LY Corporation also explains that the fact of this transmission was not recorded in its own privacy center (the official description that explains data handling to users). In other words, "data that shouldn't have been sent was being sent, without even being recorded." This is not a mere setting error; it means the overall picture of "which data we send, where, and why" (data mapping) was not being kept up to date. Without an inventory of destinations, you can't notice when an extra field creeps in. Without a mechanism to check "the diff of transmitted data" on each setting change, the change slips through silently.

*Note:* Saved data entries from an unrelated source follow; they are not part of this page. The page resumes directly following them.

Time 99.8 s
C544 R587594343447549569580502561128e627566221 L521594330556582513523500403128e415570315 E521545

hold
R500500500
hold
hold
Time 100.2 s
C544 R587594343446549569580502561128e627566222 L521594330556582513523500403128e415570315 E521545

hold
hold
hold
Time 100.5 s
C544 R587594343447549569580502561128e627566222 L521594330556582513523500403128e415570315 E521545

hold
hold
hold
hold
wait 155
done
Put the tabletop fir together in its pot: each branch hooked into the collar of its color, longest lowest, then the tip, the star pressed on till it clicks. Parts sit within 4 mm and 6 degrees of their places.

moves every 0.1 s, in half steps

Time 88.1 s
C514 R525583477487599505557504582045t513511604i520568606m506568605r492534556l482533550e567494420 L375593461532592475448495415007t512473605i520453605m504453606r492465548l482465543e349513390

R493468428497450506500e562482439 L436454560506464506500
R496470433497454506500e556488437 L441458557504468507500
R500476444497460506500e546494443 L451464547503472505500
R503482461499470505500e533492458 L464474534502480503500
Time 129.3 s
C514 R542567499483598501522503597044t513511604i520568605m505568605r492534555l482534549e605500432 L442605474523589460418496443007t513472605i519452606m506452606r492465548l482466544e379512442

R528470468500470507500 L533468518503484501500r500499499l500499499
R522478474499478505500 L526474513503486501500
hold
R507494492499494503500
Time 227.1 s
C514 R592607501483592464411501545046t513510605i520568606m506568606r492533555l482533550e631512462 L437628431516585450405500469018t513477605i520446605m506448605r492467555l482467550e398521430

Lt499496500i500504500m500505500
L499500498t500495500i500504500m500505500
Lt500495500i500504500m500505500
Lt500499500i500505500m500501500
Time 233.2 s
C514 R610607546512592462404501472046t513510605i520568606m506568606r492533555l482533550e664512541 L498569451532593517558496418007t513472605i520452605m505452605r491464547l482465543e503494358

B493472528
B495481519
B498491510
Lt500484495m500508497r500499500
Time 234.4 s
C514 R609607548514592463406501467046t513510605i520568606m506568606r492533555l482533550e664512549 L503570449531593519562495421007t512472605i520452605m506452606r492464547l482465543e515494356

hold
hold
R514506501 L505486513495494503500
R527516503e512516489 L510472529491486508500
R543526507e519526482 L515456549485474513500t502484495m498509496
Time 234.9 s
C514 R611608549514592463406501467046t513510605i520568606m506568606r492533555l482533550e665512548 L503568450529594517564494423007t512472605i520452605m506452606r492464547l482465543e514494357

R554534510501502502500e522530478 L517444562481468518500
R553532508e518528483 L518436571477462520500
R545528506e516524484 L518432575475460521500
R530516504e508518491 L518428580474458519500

From the field: Tracking tags and SDKs tend to be "set and forget." Marketing adds them for ad optimization, developers embed them as told, and years later no one can accurately explain "why this tool receives which fields." It's a common sight in apps built up over years of add-ons. And because measurement "causes no trouble even while running," inspecting it is never a priority. Data flows that aren't made visible get made visible only when an accident happens. That's exactly why running a routine "inventory of destinations and fields" in peacetime pays off.
Preventing the same accident in development — a practical checklist
This is the practical core worth rereading months from now. To prevent "unintended data transmission," here's a list ordered by impact and feasibility. You can't do everything at once — start from the top, with what you can.
- 1.Build a "destination × field" inventory (data mapping). List which tracking tags/SDKs send which fields to which external tools. Without it, accidents stay invisible forever. It's the foundation to build first.
- 2.Review the "diff of transmitted data" before applying setting changes. When you change a tag's settings, always verify before release whether the data actually going out has changed. This is the one point that slipped through here.
- 3.Don't send "unnecessary fields" like identifiers by default (minimization). Send only the fields genuinely needed for measurement via an allowlist, and block sensitive fields like internal identifiers by default. "Let only what's needed through" fails safe.
- 4.Create a "checkpoint before it goes out" with server-side measurement. Instead of sending directly from the device to the outside, route through your own server and control and log what's sent there. Server-side tag management is effective for centralizing transmission.
- 5.Audit the actual traffic regularly. Beyond "what the settings say," measure the traffic leaving a device in a test environment and periodically check for unexpected fields. Gaps between config and reality only show up if you go look.
- 6.Keep your privacy descriptions consistent with reality. Always reflect the data you send in the official description, and eliminate any "sending it though it's not in the description" state. Cross-checking against the description is the last net for catching inventory gaps.
The idea at the root is privacy by design (building data protection into the design from the very first stage of a service). Rather than "inspect later," make the structure such that "nothing extra goes out in the first place." Measurement is essential to business, but the data you may collect and the data you may pass outward are different — holding that line as a design principle is the conclusion of someone who has watched data flows in practice.
What should users do — what you can do, and what to worry about
Finally, for ordinary players. For this case, there is no particular action users need to take (official). What leaked was a random internal identifier, with no names, passwords, or payment information; the recipient has deleted the data, and no misuse has been confirmed. There's no need to rush to change passwords.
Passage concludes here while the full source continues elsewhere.